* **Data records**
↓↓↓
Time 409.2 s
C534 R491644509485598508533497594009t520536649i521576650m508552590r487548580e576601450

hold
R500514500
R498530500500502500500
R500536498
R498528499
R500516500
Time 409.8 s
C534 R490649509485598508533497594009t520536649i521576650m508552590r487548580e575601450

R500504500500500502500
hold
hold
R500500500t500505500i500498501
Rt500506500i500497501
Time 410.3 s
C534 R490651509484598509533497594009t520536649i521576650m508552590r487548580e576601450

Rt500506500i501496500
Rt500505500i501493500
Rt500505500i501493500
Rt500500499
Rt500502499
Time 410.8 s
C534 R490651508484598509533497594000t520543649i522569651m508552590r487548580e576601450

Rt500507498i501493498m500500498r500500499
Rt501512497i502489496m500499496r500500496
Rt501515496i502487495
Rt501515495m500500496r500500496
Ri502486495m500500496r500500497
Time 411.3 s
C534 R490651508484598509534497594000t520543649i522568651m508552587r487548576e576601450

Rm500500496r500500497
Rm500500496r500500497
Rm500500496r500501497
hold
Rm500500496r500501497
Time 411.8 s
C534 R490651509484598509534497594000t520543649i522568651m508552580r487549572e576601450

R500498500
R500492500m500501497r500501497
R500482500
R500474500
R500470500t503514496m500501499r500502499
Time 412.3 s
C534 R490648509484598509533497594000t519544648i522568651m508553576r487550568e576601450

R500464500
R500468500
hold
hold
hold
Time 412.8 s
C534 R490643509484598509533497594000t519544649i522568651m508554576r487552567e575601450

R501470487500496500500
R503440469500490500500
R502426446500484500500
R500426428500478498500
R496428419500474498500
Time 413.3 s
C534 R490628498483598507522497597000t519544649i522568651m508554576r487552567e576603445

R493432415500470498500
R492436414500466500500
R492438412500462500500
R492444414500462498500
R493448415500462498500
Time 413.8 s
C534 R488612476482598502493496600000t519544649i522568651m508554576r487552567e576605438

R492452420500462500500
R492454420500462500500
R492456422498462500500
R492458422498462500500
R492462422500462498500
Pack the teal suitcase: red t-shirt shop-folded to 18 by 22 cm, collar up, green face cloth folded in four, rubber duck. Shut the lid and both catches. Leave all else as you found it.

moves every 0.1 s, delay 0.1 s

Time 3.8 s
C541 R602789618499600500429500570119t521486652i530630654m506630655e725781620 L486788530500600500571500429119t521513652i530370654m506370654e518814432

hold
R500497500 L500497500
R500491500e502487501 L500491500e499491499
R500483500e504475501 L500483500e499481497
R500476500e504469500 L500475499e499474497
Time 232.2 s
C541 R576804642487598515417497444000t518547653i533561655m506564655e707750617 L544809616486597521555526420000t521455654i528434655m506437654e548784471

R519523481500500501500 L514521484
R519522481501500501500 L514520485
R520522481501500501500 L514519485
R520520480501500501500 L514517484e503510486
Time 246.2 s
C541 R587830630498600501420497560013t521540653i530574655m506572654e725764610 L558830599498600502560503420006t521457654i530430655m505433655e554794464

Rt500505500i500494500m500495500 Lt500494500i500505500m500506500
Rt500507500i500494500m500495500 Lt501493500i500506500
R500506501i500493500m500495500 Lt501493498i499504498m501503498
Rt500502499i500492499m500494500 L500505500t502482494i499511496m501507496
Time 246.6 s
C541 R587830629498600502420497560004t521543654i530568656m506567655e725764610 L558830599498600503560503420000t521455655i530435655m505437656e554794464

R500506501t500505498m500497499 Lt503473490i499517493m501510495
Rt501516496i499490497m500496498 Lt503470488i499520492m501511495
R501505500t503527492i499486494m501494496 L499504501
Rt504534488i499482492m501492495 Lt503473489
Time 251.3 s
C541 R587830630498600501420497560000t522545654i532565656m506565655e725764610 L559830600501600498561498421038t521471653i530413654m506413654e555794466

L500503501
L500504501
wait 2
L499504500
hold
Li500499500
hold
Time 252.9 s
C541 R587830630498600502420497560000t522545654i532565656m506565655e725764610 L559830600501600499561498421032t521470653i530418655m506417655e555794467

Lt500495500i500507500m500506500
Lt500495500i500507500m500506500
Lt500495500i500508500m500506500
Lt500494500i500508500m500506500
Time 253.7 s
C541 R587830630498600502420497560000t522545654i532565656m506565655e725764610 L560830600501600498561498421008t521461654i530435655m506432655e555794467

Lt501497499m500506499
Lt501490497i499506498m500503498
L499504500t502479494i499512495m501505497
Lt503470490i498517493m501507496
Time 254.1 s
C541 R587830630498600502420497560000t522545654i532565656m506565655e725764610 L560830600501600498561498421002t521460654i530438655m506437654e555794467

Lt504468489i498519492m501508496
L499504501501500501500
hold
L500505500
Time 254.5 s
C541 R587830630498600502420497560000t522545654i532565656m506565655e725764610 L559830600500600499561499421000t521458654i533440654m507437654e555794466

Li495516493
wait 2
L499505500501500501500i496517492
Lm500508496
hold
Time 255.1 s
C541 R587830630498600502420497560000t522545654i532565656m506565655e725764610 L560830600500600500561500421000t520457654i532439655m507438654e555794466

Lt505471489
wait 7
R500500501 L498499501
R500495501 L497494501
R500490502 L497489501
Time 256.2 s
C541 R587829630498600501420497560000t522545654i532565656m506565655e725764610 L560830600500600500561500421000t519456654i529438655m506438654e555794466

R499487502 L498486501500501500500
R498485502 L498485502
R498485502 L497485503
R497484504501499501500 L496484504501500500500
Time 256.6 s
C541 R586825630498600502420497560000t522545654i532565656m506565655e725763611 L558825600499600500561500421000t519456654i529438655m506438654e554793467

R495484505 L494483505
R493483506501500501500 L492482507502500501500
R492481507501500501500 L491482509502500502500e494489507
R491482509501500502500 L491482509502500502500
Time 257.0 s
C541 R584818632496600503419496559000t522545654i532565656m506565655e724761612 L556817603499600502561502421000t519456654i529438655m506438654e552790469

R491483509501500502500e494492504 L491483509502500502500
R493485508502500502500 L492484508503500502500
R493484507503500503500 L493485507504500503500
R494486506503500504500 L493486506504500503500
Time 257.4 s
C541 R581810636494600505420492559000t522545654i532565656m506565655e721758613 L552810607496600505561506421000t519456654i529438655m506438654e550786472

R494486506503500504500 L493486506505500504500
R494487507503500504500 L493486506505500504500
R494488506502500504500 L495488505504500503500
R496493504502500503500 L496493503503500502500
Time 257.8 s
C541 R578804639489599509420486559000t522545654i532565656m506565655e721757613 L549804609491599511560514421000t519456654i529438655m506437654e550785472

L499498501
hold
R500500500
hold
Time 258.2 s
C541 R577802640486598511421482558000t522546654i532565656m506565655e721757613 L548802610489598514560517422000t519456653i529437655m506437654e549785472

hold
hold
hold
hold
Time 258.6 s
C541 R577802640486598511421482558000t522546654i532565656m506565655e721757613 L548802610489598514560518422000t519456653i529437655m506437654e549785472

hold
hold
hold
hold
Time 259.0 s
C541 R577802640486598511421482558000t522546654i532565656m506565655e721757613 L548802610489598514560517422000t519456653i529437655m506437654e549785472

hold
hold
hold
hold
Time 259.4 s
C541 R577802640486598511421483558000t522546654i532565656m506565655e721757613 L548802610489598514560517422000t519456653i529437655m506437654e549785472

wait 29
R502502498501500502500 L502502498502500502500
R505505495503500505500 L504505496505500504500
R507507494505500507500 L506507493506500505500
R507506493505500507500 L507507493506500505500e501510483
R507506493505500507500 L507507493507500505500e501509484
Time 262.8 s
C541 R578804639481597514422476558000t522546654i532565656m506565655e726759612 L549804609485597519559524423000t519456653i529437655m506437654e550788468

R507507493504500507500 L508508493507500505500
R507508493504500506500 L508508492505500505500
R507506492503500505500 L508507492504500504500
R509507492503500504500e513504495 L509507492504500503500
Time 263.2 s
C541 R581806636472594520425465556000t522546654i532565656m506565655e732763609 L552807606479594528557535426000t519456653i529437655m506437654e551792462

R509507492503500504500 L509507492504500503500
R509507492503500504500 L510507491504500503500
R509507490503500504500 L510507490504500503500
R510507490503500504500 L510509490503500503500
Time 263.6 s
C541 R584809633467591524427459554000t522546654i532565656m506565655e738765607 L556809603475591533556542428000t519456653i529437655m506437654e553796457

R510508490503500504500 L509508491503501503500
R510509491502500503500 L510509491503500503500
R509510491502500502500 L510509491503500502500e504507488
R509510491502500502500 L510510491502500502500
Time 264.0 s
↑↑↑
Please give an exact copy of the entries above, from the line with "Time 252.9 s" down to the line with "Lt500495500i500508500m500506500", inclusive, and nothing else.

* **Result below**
Time 252.9 s
C541 R587830630498600502420497560000t522545654i532565656m506565655e725764610 L559830600501600499561498421032t521470653i530418655m506417655e555794467

Lt500495500i500507500m500506500
Lt500495500i500507500m500506500
Lt500495500i500508500m500506500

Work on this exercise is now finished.